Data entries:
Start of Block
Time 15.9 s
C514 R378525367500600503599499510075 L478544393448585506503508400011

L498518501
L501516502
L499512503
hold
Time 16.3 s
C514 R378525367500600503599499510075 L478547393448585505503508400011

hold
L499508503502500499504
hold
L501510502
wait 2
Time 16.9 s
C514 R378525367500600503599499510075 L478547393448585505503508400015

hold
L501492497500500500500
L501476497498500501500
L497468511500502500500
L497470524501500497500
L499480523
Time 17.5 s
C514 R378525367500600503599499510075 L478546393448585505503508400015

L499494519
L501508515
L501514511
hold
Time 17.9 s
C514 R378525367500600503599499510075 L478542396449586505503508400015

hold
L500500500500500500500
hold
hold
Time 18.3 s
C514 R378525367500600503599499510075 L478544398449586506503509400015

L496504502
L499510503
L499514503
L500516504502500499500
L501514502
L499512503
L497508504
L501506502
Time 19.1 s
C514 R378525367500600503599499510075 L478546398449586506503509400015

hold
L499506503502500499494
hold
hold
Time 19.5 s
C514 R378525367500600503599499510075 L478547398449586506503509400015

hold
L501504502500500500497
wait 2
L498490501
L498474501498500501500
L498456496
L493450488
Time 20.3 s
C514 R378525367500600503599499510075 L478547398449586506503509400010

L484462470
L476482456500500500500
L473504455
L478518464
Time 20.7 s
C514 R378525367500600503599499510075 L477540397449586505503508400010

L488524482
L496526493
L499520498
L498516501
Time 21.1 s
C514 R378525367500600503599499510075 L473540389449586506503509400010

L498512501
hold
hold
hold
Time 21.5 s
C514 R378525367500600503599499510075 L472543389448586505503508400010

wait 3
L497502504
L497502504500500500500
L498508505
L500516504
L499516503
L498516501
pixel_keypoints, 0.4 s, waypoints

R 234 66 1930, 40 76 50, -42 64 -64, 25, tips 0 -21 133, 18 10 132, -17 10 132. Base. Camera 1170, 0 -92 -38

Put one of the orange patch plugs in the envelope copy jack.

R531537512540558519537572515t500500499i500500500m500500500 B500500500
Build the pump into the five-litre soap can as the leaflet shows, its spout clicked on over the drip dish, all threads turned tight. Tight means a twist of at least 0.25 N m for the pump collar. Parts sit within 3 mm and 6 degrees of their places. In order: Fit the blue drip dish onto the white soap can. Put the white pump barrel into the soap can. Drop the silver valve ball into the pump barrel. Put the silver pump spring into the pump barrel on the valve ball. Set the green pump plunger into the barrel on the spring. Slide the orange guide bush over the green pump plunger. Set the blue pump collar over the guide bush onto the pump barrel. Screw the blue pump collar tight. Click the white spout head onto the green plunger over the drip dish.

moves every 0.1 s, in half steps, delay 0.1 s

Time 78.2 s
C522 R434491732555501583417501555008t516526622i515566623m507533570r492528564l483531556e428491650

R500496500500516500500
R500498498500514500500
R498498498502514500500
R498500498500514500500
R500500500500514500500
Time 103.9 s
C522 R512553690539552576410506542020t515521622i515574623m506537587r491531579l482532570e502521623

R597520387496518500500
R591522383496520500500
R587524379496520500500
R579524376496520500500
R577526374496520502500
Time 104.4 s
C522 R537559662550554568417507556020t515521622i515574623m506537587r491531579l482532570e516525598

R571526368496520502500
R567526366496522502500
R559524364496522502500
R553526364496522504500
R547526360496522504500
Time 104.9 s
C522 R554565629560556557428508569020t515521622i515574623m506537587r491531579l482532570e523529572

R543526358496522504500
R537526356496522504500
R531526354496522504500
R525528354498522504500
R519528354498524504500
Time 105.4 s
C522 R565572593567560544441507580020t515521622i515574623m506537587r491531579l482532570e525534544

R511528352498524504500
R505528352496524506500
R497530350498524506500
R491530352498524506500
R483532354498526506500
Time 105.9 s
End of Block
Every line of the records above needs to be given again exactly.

Time 15.9 s
C514 R378525367500600503599499510075 L478544393448585506503508400011

L498518501
L501516502
L499512503
hold
Time 16.3 s
C514 R378525367500600503599499510075 L478547393448585505503508400011

hold
L499508503502500499504
hold
L501510502
wait 2
Time 16.9 s
C514 R378525367500600503599499510075 L478547393448585505503508400015

hold
L501492497500500500500
L501476497498500501500
L497468511500502500500
L497470524501500497500
L499480523
Time 17.5 s
C514 R378525367500600503599499510075 L478546393448585505503508400015

L499494519
L501508515
L501514511
hold
Time 17.9 s
C514 R378525367500600503599499510075 L478542396449586505503508400015

hold
L500500500500500500500
hold
hold
Time 18.3 s
C514 R378525367500600503599499510075 L478544398449586506503509400015

L496504502
L499510503
L499514503
L500516504502500499500
L501514502
L499512503
L497508504
L501506502
Time 19.1 s
C514 R378525367500600503599499510075 L478546398449586506503509400015

hold
L499506503502500499494
hold
hold
Time 19.5 s
C514 R378525367500600503599499510075 L478547398449586506503509400015

hold
L501504502500500500497
wait 2
L498490501
L498474501498500501500
L498456496
L493450488
Time 20.3 s
C514 R378525367500600503599499510075 L478547398449586506503509400010

L484462470
L476482456500500500500
L473504455
L478518464
Time 20.7 s
C514 R378525367500600503599499510075 L477540397449586505503508400010

L488524482
L496526493
L499520498
L498516501
Time 21.1 s
C514 R378525367500600503599499510075 L473540389449586506503509400010

L498512501
hold
hold
hold
Time 21.5 s
C514 R378525367500600503599499510075 L472543389448586505503508400010

wait 3
L497502504
L497502504500500500500
L498508505
L500516504
L499516503
L498516501
pixel_keypoints, 0.4 s, waypoints

R 234 66 1930, 40 76 50, -42 64 -64, 25, tips 0 -21 133, 18 10 132, -17 10 132. Base. Camera 1170, 0 -92 -38

Put one of the orange patch plugs in the envelope copy jack.

R531537512540558519537572515t500500499i500500500m500500500 B500500500
Build the pump into the five-litre soap can as the leaflet shows, its spout clicked on over the drip dish, all threads turned tight. Tight means a twist of at least 0.25 N m for the pump collar. Parts sit within 3 mm and 6 degrees of their places. In order: Fit the blue drip dish onto the white soap can. Put the white pump barrel into the soap can. Drop the silver valve ball into the pump barrel. Put the silver pump spring into the pump barrel on the valve ball. Set the green pump plunger into the barrel on the spring. Slide the orange guide bush over the green pump plunger. Set the blue pump collar over the guide bush onto the pump barrel. Screw the blue pump collar tight. Click the white spout head onto the green plunger over the drip dish.

moves every 0.1 s, in half steps, delay 0.1 s

Time 78.2 s
C522 R434491732555501583417501555008t516526622i515566623m507533570r492528564l483531556e428491650

R500496500500516500500
R500498498500514500500
R498498498502514500500
R498500498500514500500
R500500500500514500500
Time 103.9 s
C522 R512553690539552576410506542020t515521622i515574623m506537587r491531579l482532570e502521623

R597520387496518500500
R591522383496520500500
R587524379496520500500
R579524376496520500500
R577526374496520502500
Time 104.4 s
C522 R537559662550554568417507556020t515521622i515574623m506537587r491531579l482532570e516525598

R571526368496520502500
R567526366496522502500
R559524364496522502500
R553526364496522504500
R547526360496522504500
Time 104.9 s
C522 R554565629560556557428508569020t515521622i515574623m506537587r491531579l482532570e523529572

R543526358496522504500
R537526356496522504500
R531526354496522504500
R525528354498522504500
R519528354498524504500
Time 105.4 s
C522 R565572593567560544441507580020t515521622i515574623m506537587r491531579l482532570e525534544

R511528352498524504500
R505528352496524506500
R497530350498524506500
R491530352498524506500
R483532354498526506500
Time 105.9 s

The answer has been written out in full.